Metiba has published a number of novels, the most notable novel is "My Mother and I", which talks about the personality of the heterosexual intellectual Louay, who adopts other cultural characteristics. In contrast to this comes the character of his illiterate mother, who sticking to her cultural identity. This novel has been successful in both France and Algeria.

== Opinions ==
Brahim says that he is not looking for the production of influence or supernatural creativity, but rather writing that is close to real things, writing between speech and silence. The beloved speech of the West, and the silence preferred by the East. Brahim also believes that the Arab revolutions are necessary, but they are not sufficient. Rather, there must be revolutions in all fields, including literature, poetry, music, painting, cinema, and that any society that has missed these things from the social landscape scene, instead, terrorism and death.

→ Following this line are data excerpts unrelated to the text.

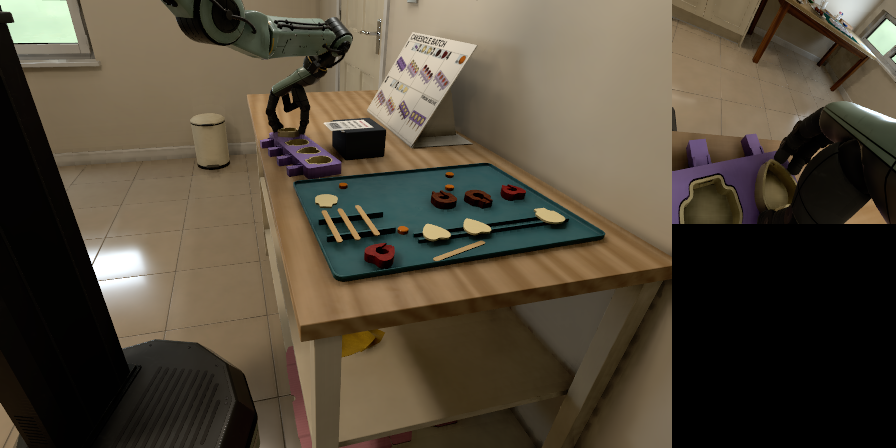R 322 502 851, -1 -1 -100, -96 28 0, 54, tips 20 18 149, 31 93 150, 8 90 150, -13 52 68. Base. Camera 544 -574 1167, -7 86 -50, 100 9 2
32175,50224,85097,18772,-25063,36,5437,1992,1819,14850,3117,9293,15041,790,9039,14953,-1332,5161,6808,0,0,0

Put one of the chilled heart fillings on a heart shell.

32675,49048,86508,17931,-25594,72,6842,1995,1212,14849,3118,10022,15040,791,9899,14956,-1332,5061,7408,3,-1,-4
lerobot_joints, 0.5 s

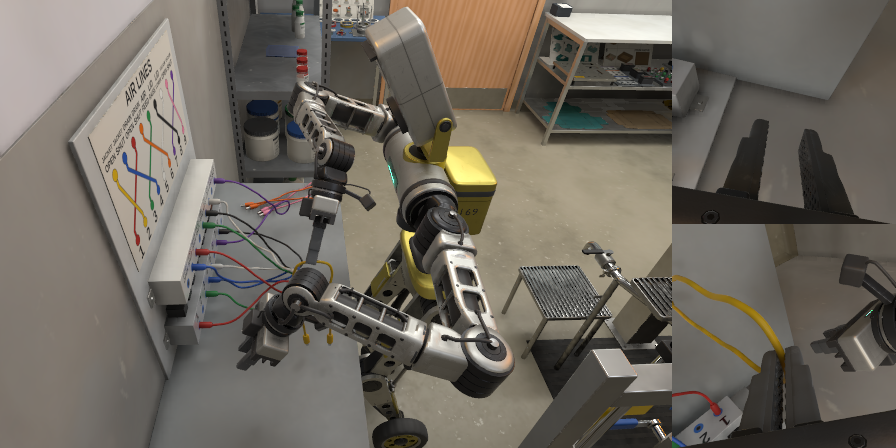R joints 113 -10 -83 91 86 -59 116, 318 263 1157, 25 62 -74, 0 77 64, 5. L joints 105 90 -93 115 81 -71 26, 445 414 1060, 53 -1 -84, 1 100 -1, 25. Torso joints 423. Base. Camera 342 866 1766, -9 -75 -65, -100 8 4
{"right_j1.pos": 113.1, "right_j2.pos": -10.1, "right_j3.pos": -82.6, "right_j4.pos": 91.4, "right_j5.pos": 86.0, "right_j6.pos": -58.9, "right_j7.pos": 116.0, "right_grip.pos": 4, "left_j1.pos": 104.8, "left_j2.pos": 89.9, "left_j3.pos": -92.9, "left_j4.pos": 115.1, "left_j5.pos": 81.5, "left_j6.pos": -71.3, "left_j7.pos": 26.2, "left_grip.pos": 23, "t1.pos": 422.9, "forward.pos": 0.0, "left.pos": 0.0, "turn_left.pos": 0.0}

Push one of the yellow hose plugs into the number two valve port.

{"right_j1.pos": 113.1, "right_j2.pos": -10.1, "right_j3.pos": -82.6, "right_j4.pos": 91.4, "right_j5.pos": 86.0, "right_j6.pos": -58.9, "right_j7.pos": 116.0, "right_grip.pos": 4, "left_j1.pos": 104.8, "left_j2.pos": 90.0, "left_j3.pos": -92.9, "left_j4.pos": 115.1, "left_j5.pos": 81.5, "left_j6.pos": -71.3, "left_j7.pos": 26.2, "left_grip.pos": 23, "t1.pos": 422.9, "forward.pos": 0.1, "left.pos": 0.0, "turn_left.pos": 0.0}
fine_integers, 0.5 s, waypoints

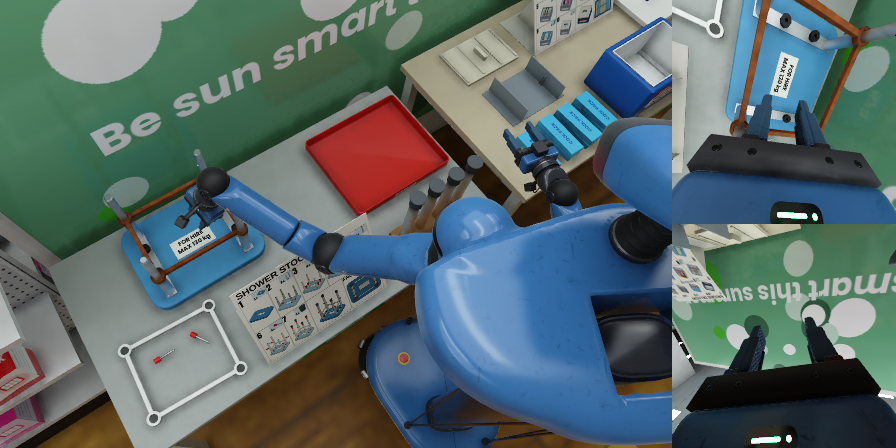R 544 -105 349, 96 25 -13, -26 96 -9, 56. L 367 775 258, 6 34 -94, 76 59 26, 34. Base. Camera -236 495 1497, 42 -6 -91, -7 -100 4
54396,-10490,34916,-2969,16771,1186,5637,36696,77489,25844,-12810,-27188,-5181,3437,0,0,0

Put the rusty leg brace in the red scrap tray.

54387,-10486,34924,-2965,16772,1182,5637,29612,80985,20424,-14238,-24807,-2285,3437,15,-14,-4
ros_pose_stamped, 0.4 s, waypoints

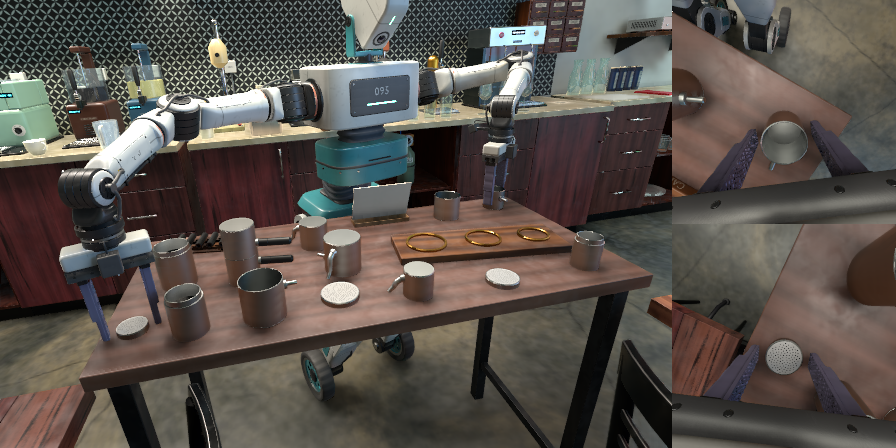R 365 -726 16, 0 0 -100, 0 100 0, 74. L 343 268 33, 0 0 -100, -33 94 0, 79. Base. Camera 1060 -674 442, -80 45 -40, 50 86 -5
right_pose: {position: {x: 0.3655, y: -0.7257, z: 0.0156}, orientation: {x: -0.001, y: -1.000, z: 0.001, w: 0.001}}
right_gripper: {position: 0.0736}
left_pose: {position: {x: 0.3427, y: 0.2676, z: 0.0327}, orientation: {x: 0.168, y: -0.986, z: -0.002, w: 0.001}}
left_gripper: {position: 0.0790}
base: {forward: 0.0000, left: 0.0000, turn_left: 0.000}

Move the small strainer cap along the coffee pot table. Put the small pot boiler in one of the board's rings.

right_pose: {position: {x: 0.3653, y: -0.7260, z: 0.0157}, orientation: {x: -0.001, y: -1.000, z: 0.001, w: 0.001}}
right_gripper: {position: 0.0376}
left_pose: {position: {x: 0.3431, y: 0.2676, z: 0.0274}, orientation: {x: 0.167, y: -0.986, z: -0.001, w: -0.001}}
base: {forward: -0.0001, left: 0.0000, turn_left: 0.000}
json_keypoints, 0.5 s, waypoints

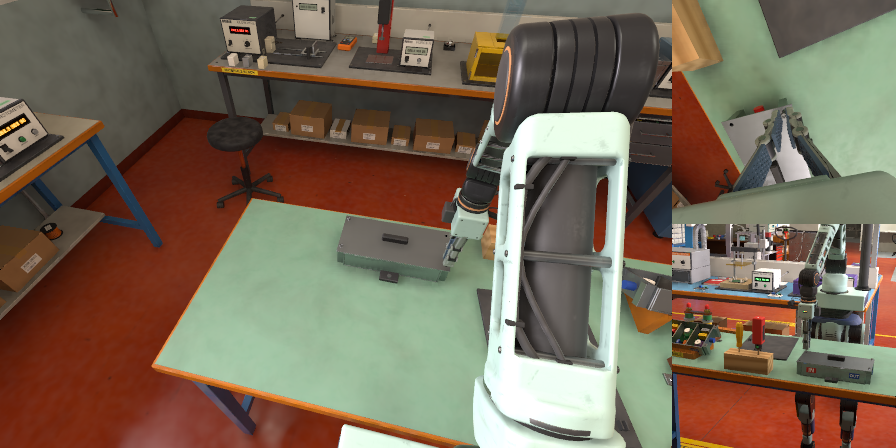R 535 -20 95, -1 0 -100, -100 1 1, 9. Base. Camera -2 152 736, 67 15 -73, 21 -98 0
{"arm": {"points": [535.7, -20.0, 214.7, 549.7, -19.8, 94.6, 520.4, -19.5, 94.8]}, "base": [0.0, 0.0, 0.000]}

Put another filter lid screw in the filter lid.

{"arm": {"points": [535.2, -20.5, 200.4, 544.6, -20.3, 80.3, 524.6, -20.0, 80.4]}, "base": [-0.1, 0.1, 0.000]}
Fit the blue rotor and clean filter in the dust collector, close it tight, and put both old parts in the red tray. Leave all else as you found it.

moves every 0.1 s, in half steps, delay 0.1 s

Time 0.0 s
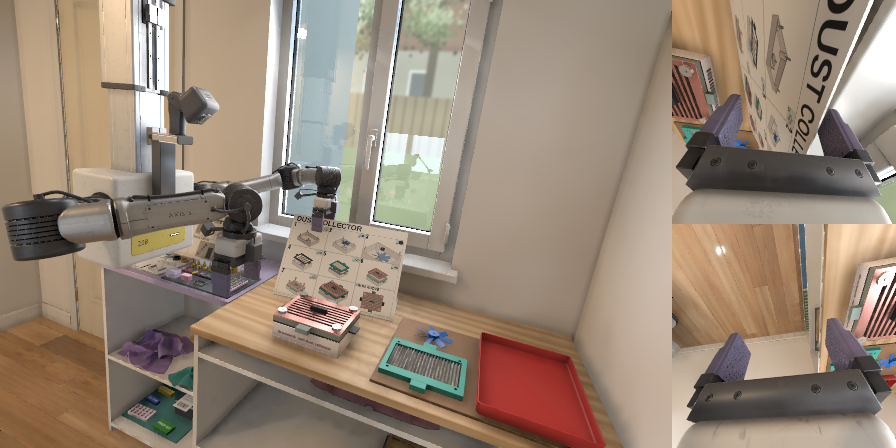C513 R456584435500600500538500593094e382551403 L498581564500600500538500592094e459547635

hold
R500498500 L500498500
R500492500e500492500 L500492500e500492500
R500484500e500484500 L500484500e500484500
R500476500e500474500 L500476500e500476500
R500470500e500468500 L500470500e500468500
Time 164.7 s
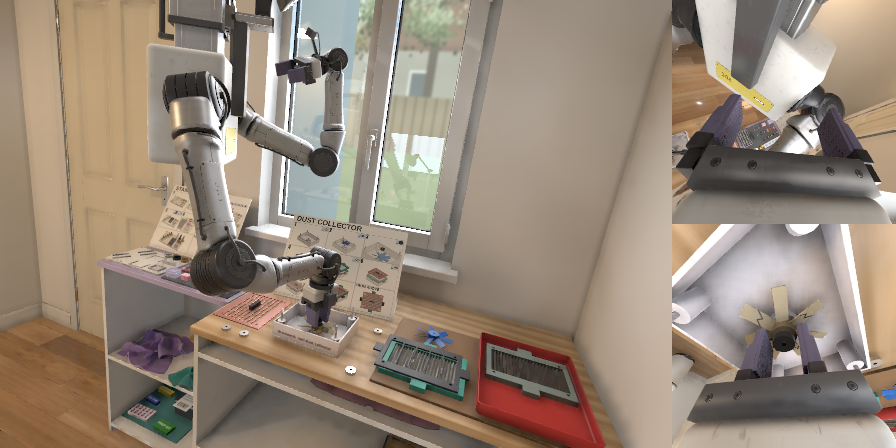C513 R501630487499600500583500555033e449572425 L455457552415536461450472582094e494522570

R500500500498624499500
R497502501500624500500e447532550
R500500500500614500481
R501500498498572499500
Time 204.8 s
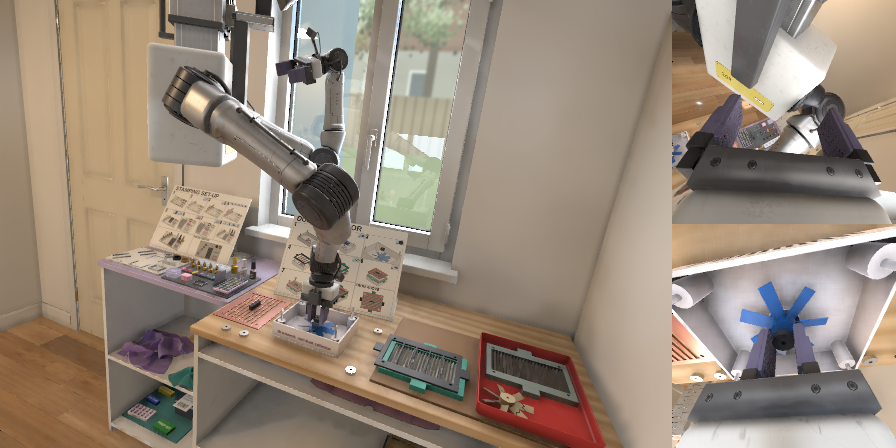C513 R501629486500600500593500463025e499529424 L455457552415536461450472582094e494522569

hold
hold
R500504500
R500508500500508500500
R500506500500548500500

Brahim Metiba published the novel "I Don’t Have Time to Gossip with You" for Mukund Publications, a novel in which he dealt with a love story and an impossible dialogue between a boy and his mother. Inspired by real events through the story of the narrator's father who came to France to visit his son. After leaving, he left him a trip address, or in other words, he left some words for him on the table before returning to Algeria "I did not have time to chat with you". The work explains the absence of communication between the boy and his father and, as a result of the reality between countries, reflects it between Algeria and France.

== List of his works ==
Here is a list of the author's most notable works:

- My Mother and I, (Arabic: 'umiy wa'ana).
- I don't have time to gossip with you, (Arabic: lis ladaya alwaqt liltharthara maeak) written in French language.

== Awards ==
Algerian writer Brahim Metiba won the "beur fm méditerranée, (English: Pir FM Prize for Mediterranean)” award in the 2016 edition organized in the framework of the Salon of the Moroccan Book Fair in Paris, which closed its 22nd curtain in 2016. Among the participation of Algerian writers, led by novelists Amin Zaoui, Rabia Djelti, Miloud Yabrir and others.

In this edition, Brahim was crowned with the exhibition awards called "Pir FM Prize for Mediterranean" given to the writer Franco-Maghrebi, for his novel "I don’t have time to gossip with you" written in French, where he dedicated his victory to his father and mother.